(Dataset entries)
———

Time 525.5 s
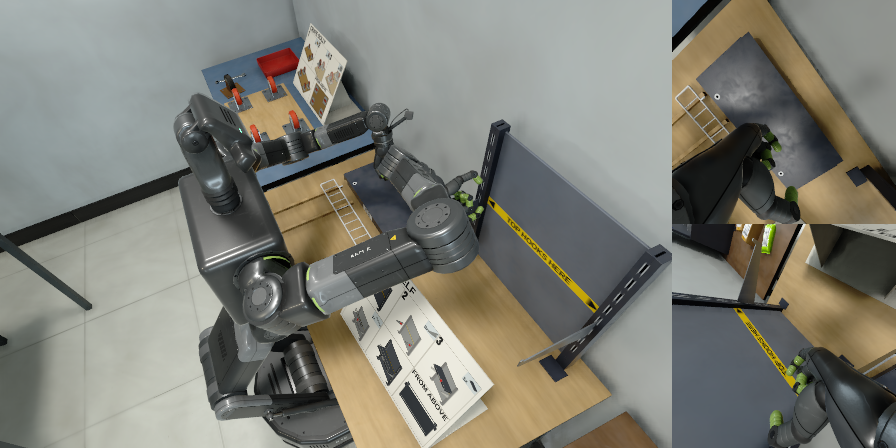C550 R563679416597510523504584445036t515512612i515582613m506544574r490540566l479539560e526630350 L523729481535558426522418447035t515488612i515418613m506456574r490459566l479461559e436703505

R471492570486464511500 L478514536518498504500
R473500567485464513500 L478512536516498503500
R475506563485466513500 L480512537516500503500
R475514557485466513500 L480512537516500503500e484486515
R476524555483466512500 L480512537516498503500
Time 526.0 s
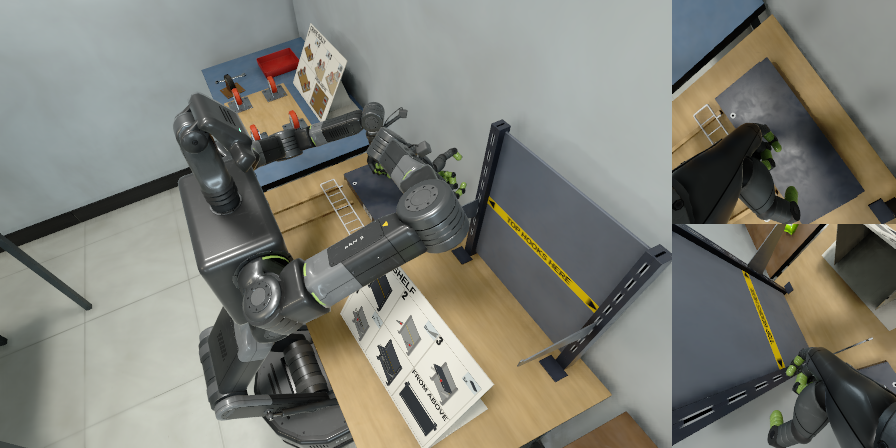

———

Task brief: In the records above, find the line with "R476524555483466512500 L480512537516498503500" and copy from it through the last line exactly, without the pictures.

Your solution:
R476524555483466512500 L480512537516498503500
Time 526.0 s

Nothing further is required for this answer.